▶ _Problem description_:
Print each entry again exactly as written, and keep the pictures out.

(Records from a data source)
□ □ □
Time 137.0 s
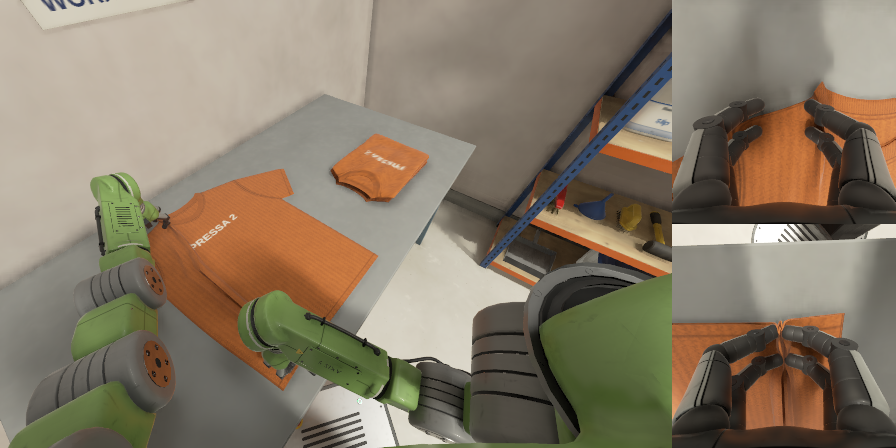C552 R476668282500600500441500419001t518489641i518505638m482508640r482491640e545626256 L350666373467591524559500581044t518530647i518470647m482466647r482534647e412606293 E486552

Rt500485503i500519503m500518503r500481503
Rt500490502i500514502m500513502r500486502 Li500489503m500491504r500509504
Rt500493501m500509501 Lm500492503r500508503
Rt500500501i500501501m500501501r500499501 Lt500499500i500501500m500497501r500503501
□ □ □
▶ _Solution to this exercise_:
Time 137.0 s
C552 R476668282500600500441500419001t518489641i518505638m482508640r482491640e545626256 L350666373467591524559500581044t518530647i518470647m482466647r482534647e412606293 E486552

Rt500485503i500519503m500518503r500481503
Rt500490502i500514502m500513502r500486502 Li500489503m500491504r500509504
Rt500493501m500509501 Lm500492503r500508503
Rt500500501i500501501m500501501r500499501 Lt500499500i500501500m500497501r500503501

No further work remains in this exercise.